19. The system of claim 18, wherein the request includes a credential that is identical to a native credential utilized by the native mobile OS to authenticate at least one of a login, a release of a screen lock, or access to all or a portion of native data or services.
20. The system of claim 19, wherein the native mobile OS supports multiple native credentials, and wherein a particular native credential input defines an associated contextual role that utilizes unique data sets, policies, services, or settings that differ from other contextual roles associated with other of the multiple native credentials supported by the native mobile OS.
21. The system of claim 18, the interpretation component at least one of (1) forwards suitable telephony events to the remote UI while the secure connection session persists, or (2) logs telephony events according to protocol independently of whether or not telephony events are forwarded to or originate from the remote UI.

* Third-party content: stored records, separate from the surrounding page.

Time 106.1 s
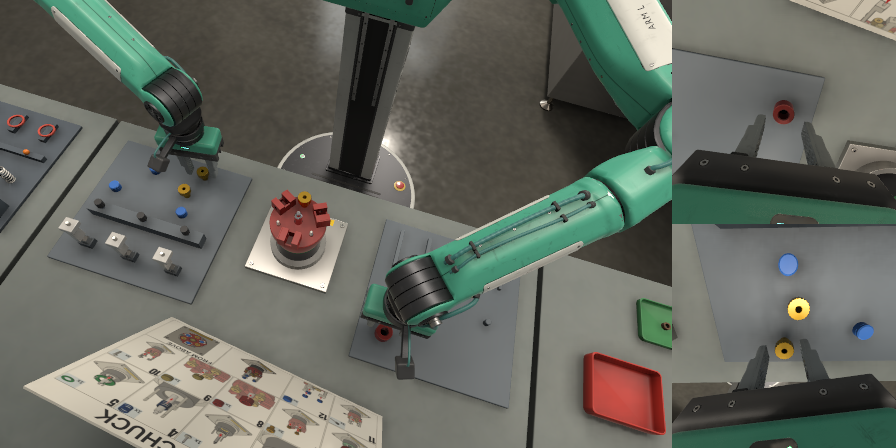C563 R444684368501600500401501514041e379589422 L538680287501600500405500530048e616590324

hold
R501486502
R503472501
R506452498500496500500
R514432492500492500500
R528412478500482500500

22. A method for providing a remote user interface (UI) for a mobile device on a remote device, comprising:
transmitting to a mobile device a request for a secure communication session between a remote device and the mobile device;
employing the remote device for accessing data included in or services associated with the mobile device by way of the secure communication session; and
employing computer-related resources included on the remote device for constructing a remote UI configured for operating the mobile device.
23. The method of claim 22, further comprising at least one of the following:
including in the request at least one of a credential that matches a native credential employed by the mobile device for authenticating access to services or data, or a session key for encrypting data traversing the secure communication session;
downloading automatically to the remote UI a subset of data or services provided by the mobile device based upon a context or a priority;
employing the remote UI for presenting an indication of at least one telephony event registering at the mobile device employing the remote UI for providing a set of controls for managing the at least one telephony event;
configuring a browser plug-in for rendering detected phone numbers as clickable links that automatically transmit the detected phone number to the mobile device by way of the remote UI;
configuring an editor plug-in with an option for transmitting selected text to a native short message service (SMS) of the mobile device by way of the remote UI; or
releasing or deleting data stored on the remote device associated with the remote UI upon detecting termination of the secure communication session.

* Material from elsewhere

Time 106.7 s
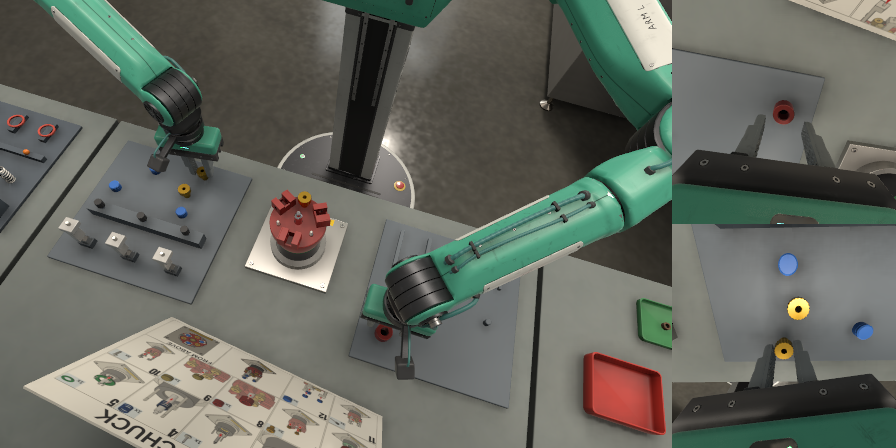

24. The method of claim 22, further comprising at least one of the following:
executing commands, received from the remote UI, on the mobile device in accordance with a native mobile operating system (OS);
forwarding telephony events to the remote UI while the secure connection session is active;
storing telephony events forwarded to or commanded by the remote UI to a native mobile log of telephony events;
configuring the native mobile OS for supporting multiple contextual roles employing unique sets of data, policies, services or settings based upon a selected contextual role; or
determining the selected contextual role based upon input of one or more credential.

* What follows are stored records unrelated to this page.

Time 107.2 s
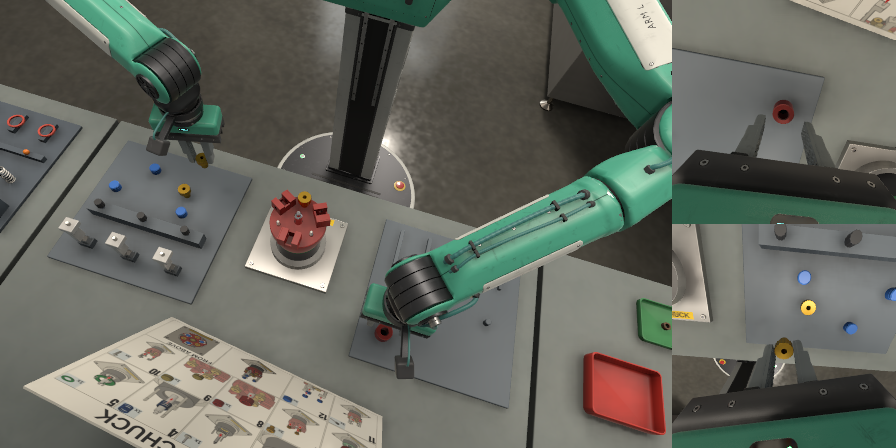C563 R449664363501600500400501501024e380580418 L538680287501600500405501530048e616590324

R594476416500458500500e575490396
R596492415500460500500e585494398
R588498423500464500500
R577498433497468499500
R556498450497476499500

25. A system for providing on a remote device a remote user interface (UI) for a mobile device, comprising:
means for propagating to a mobile device a request for a secure connection session between the remote device and a mobile device;
means for utilizing the remote device for accessing data included in or services associated with the mobile device via the secure connection session; and
means for utilizing computer-based resources included on the remote device for constructing a remote UI configured for operating the mobile device.